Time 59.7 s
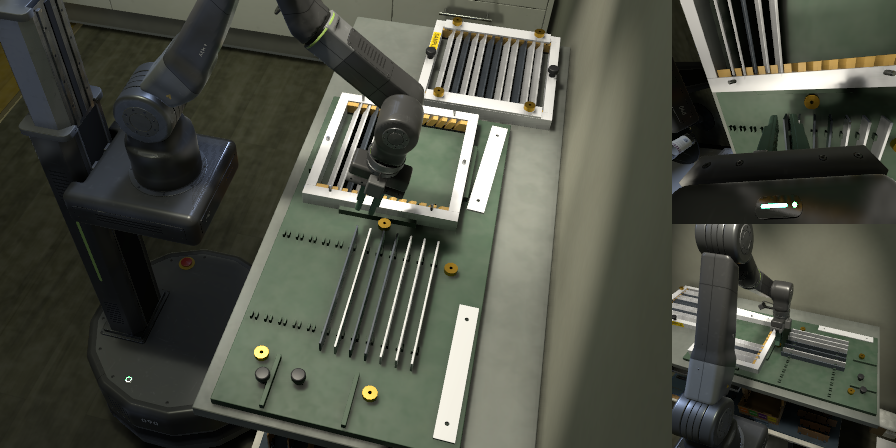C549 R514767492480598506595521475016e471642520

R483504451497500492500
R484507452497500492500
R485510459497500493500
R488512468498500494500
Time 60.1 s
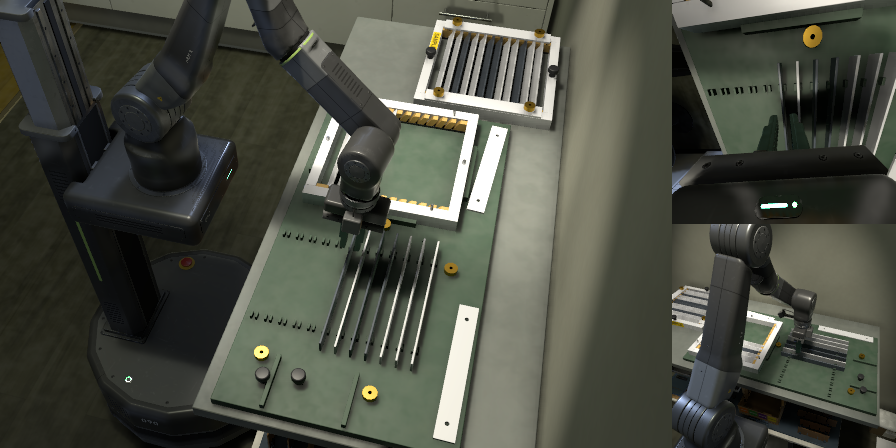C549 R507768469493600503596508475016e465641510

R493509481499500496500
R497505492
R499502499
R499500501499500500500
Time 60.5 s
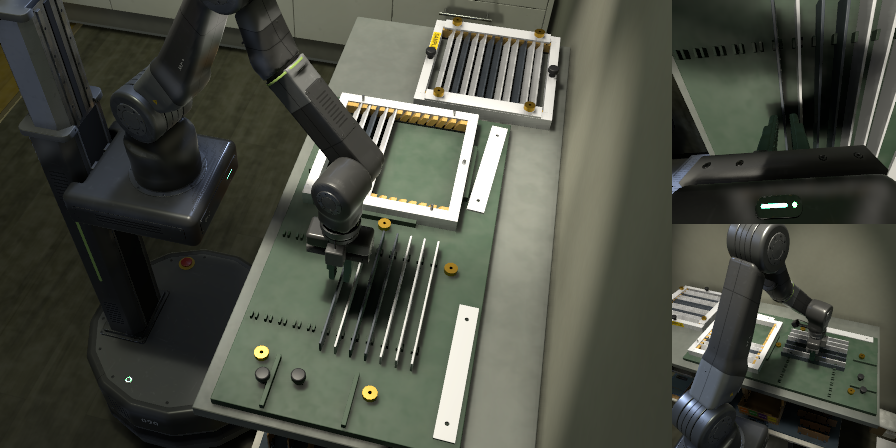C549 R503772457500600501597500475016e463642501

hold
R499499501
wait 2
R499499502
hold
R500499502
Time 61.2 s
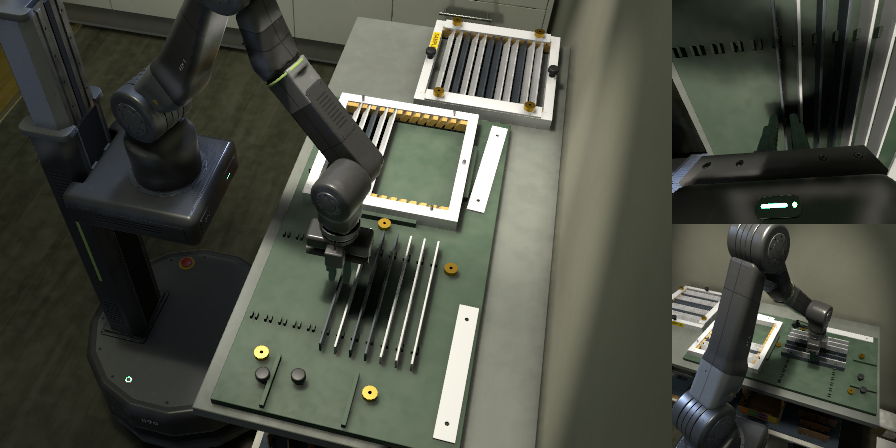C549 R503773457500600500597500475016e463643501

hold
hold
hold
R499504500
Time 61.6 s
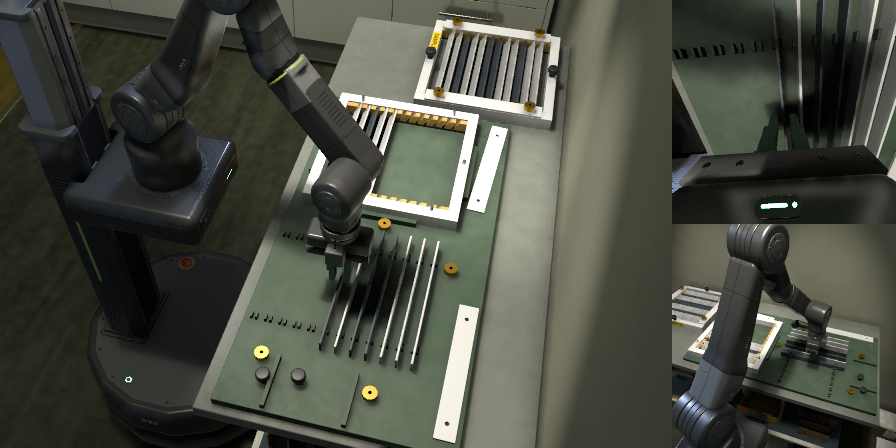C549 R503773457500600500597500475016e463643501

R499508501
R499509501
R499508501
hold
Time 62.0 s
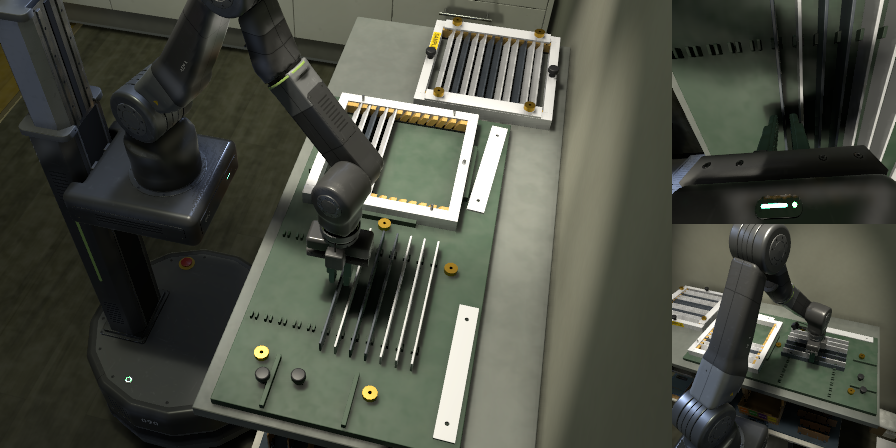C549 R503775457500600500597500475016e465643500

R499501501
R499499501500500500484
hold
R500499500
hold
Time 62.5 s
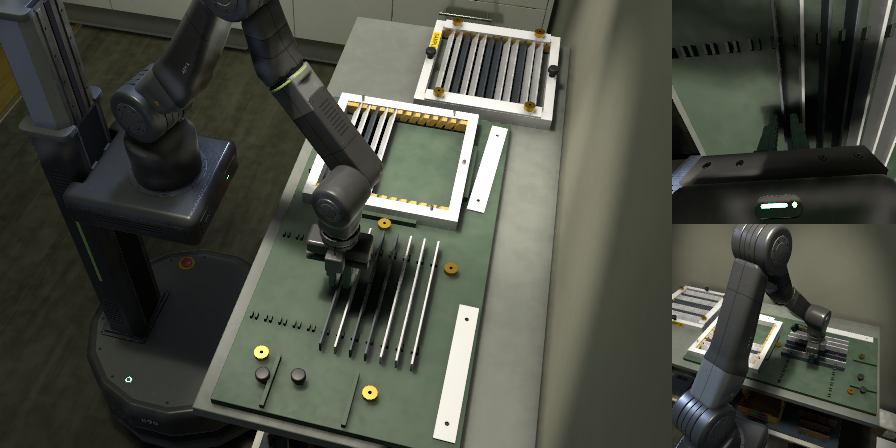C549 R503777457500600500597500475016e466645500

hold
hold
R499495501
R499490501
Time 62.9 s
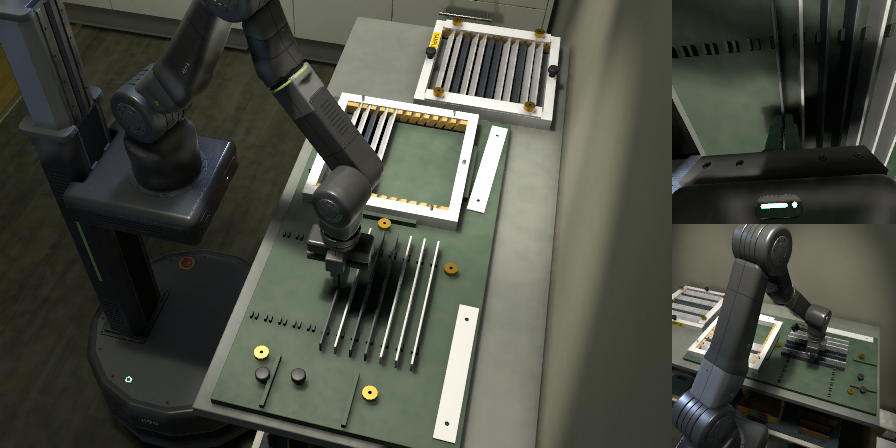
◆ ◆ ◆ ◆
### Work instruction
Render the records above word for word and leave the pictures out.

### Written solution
Time 59.7 s
C549 R514767492480598506595521475016e471642520

R483504451497500492500
R484507452497500492500
R485510459497500493500
R488512468498500494500
Time 60.1 s
C549 R507768469493600503596508475016e465641510

R493509481499500496500
R497505492
R499502499
R499500501499500500500
Time 60.5 s
C549 R503772457500600501597500475016e463642501

hold
R499499501
wait 2
R499499502
hold
R500499502
Time 61.2 s
C549 R503773457500600500597500475016e463643501

hold
hold
hold
R499504500
Time 61.6 s
C549 R503773457500600500597500475016e463643501

R499508501
R499509501
R499508501
hold
Time 62.0 s
C549 R503775457500600500597500475016e465643500

R499501501
R499499501500500500484
hold
R500499500
hold
Time 62.5 s
C549 R503777457500600500597500475016e466645500

hold
hold
R499495501
R499490501
Time 62.9 s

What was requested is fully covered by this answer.